Lâcheté de nos gouvernants. Sourds et aveugles à la demande des Français de simplement « avoir le choix» d’une possible aide médicale à mourir, ils encensent les soins palliatifs en guise d’absolution.
«Euthanasie», le grand vilain mot
Lâcheté et hypocrisie des procédures. Minimiser la souffrance d’un malade, cela permet de ne pas y répondre. Endormir pour soulager, ne serait-ce pas flirter avec l’euthanasie ? Euthanasie, le grand vilain mot qui traîne derrière lui la peur de poursuites judiciaires par une famille, d’une dénonciation par des collègues (mais oui !), quand ce n’est pas un interdit religieux. Pour ceux-là, il vaut mieux ne pas entendre, parce que oui, même pour les soignants, la souffrance impossible à soulager, la mort, cela fait peur. Alors certains se cachent derrière les procédures impossibles de la Haute Autorité de santé, la dilution des responsabilités entre soignants, des convictions idéologiques non énoncées… Empêtrés dans une loi ambiguë, yeux et oreilles bouchés, ces soignants-là ont transformé la fin de vie de nos êtres chers en une litanie de cauchemars et tortures. Malgré concertations collégiales, fin de vie avérée, personnes de confiance… soins palliatifs ou pas. Et même souvent pire avec «un certain nombre d’experts en soins palliatifs» (1).

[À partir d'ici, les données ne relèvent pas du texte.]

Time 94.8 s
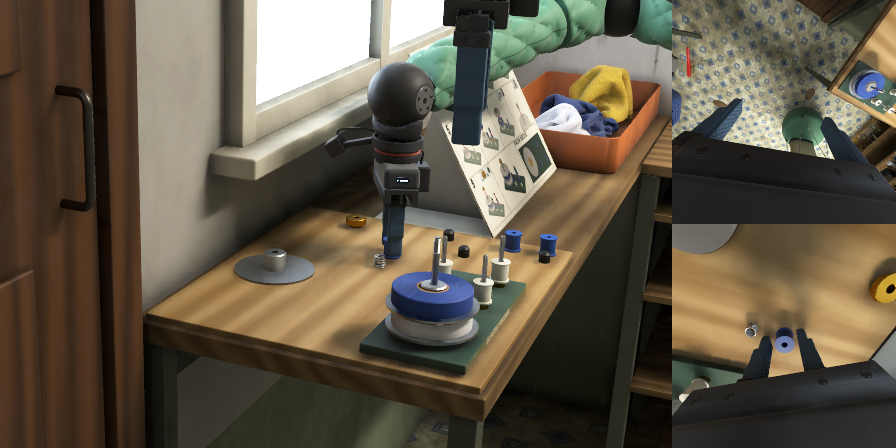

La loi Claeys-Leonetti abrite ces grandes et petites lâchetés. Elle ne nous protège pas. Il faut la changer. Il faut offrir à qui le demande en conviction le droit à une aide médicale à mourir. Il faut rendre les directives anticipées opposables aux médecins. Il faut protéger et accompagner les médecins qui accepteront de donner un dernier soin compassionnel à ceux qui le souhaitent.
Signataires : Elisabeth Condamines et Marie-France Blanchetière, Gisèle Brunel, Philippe Cadet, Christine Charpentier, Michel, Nicole et Elisabeth Crusellar, Isabelle Daillon, Henriette Dionnet, Marie-José Godart et Natacha Godart-Tepin, Cathy Giambra, Elsa Jossilévitch, Laurie Larcher, Marion et Franck Noury, Sylvette Joyeux, Denis Labayle, Véronique Mathieu, Renée Moriconi, Claudette Pierret, Evelyne Reberg, Elisabeth R., Geneviève Sergeant, membres de l’association le Choix, qui milite pour une mort choisie.
(1) La sédation profonde et continue jusqu’au décès en France, deux ans après l’adoption de la loi Claeys-Leonetti, Centre national des soins palliatifs et de la fin de vie (CNSPFV), 2018, 64 pp ; p. 46 et 54.